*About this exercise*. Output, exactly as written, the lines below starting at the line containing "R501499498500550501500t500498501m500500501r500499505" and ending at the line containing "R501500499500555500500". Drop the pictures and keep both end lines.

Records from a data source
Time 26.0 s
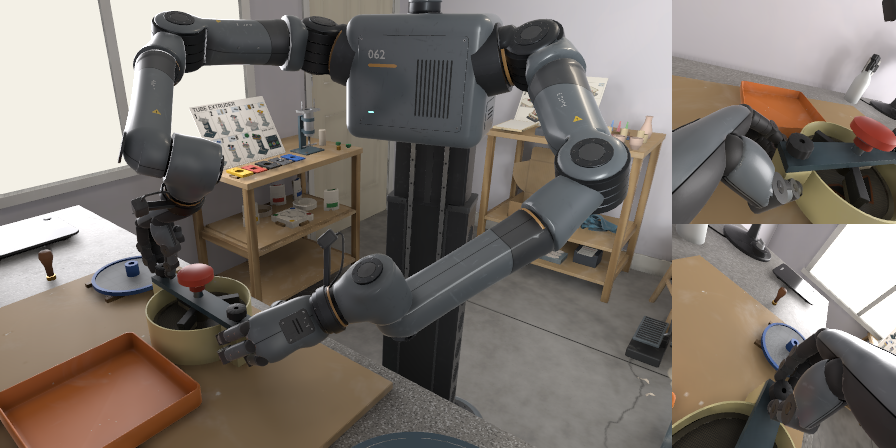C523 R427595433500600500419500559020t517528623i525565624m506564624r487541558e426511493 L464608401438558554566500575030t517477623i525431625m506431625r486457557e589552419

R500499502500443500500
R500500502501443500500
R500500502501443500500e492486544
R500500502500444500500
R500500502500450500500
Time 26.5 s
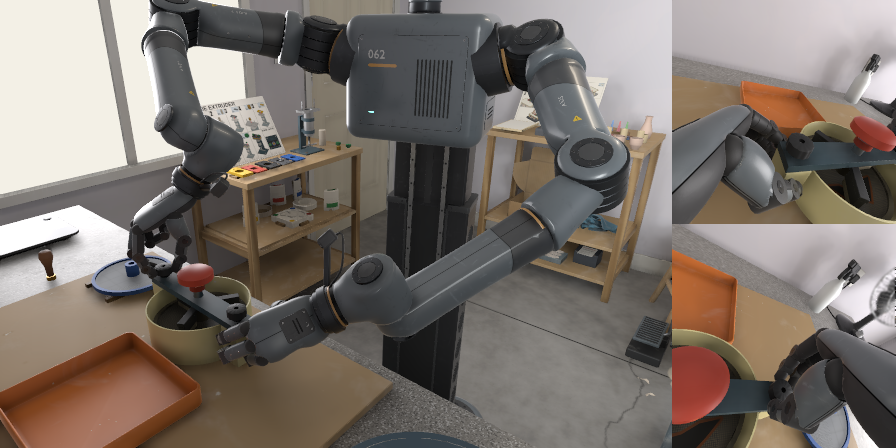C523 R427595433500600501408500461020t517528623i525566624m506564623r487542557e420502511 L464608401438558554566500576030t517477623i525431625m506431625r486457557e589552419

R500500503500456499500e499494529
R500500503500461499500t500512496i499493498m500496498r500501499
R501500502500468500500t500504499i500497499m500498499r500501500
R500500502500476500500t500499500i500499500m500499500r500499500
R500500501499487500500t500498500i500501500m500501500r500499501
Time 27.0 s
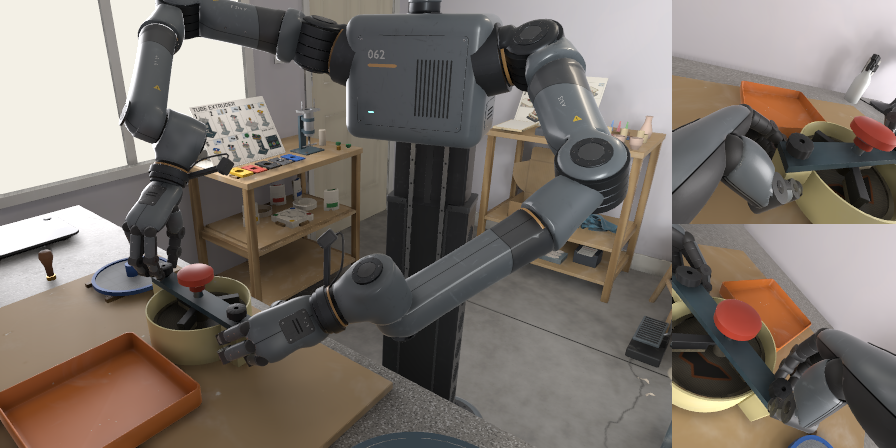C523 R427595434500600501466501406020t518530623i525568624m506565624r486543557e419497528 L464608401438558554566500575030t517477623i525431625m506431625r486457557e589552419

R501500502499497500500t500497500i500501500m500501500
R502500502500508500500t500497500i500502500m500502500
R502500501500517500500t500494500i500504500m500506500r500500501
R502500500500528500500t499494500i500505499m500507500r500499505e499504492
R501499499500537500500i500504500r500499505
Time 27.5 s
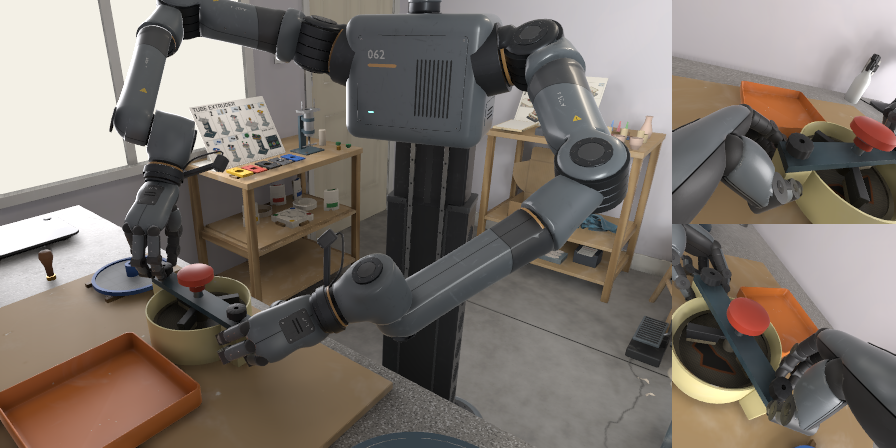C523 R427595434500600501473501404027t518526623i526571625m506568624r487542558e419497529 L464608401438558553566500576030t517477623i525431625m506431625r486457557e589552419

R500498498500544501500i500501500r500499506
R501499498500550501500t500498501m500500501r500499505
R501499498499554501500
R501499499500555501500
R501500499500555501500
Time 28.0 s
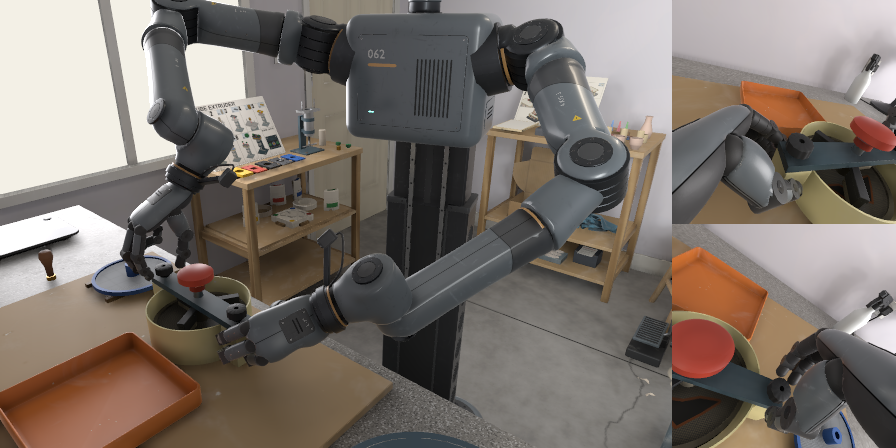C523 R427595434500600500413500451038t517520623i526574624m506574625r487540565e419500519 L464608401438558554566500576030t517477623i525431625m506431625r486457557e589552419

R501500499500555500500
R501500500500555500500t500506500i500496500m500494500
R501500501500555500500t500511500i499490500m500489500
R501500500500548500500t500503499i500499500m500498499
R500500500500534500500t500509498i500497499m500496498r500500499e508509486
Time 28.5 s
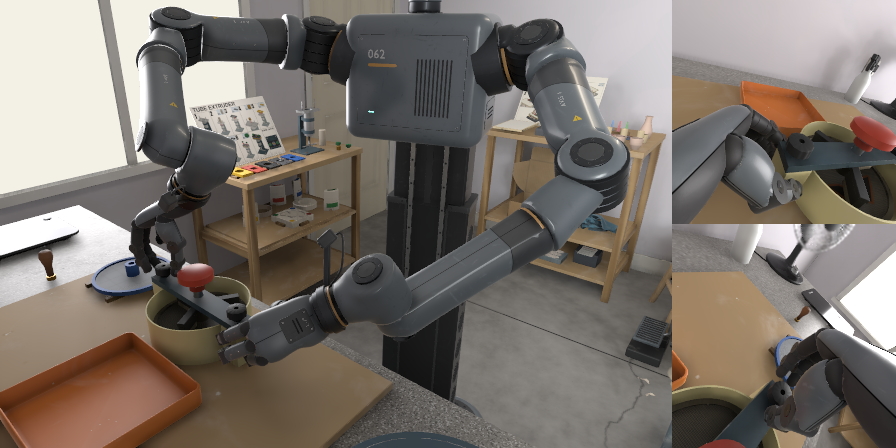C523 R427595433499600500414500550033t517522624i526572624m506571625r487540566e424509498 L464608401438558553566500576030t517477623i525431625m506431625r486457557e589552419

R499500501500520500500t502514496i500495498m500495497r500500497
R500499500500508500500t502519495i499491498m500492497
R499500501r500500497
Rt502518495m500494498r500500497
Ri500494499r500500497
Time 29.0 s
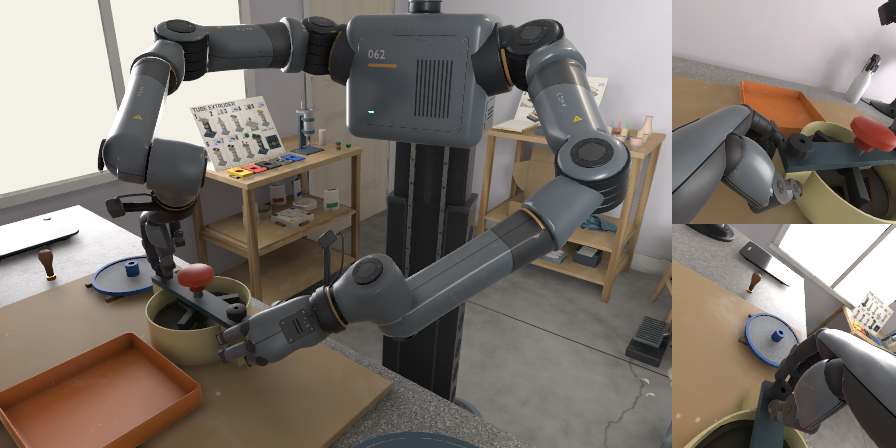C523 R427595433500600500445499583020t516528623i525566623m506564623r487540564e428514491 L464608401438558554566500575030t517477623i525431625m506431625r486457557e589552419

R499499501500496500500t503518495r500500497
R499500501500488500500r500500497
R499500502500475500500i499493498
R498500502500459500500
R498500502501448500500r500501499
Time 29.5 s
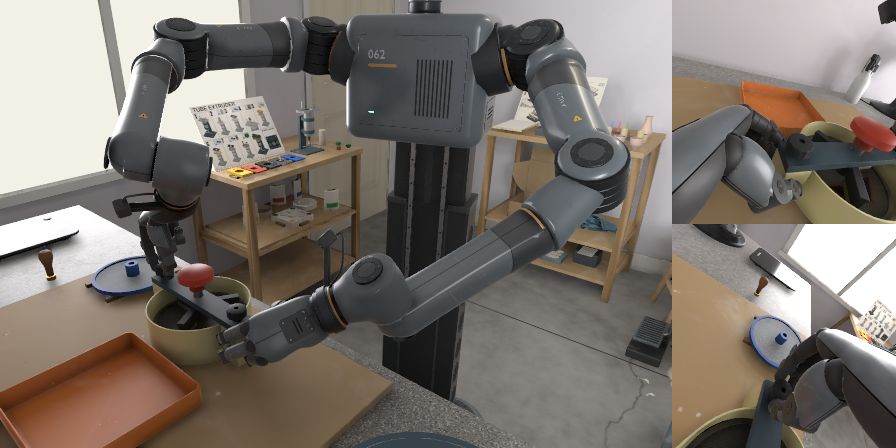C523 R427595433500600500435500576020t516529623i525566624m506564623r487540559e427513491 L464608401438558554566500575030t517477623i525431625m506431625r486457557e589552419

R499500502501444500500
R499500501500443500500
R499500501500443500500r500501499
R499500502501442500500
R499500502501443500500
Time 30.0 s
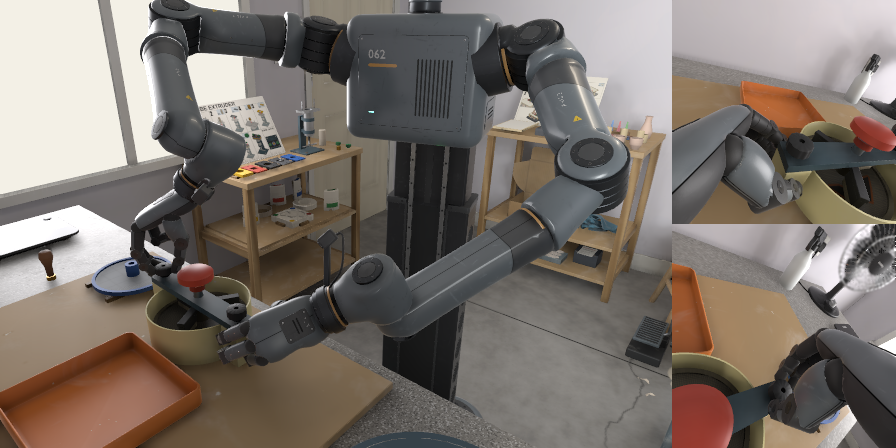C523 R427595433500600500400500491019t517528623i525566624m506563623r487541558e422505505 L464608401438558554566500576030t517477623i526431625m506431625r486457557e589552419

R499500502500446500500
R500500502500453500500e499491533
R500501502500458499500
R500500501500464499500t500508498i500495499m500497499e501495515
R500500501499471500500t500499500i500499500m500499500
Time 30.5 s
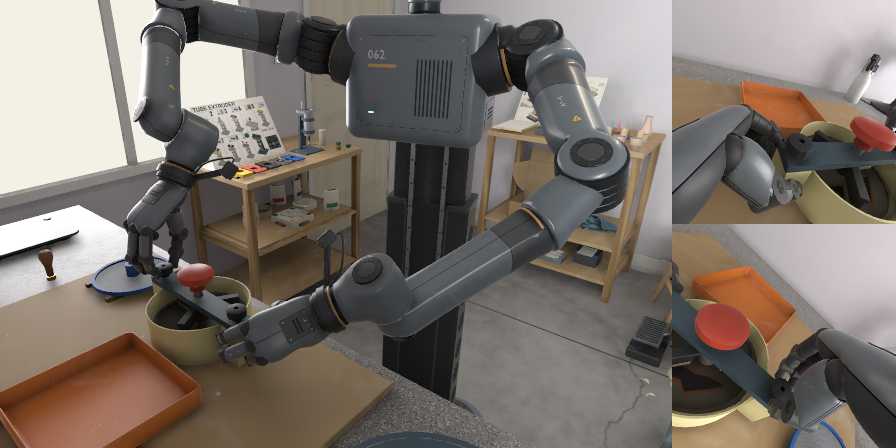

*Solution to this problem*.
R501499498500550501500t500498501m500500501r500499505
R501499498499554501500
R501499499500555501500
R501500499500555501500
Time 28.0 s
C523 R427595434500600500413500451038t517520623i526574624m506574625r487540565e419500519 L464608401438558554566500576030t517477623i525431625m506431625r486457557e589552419

R501500499500555500500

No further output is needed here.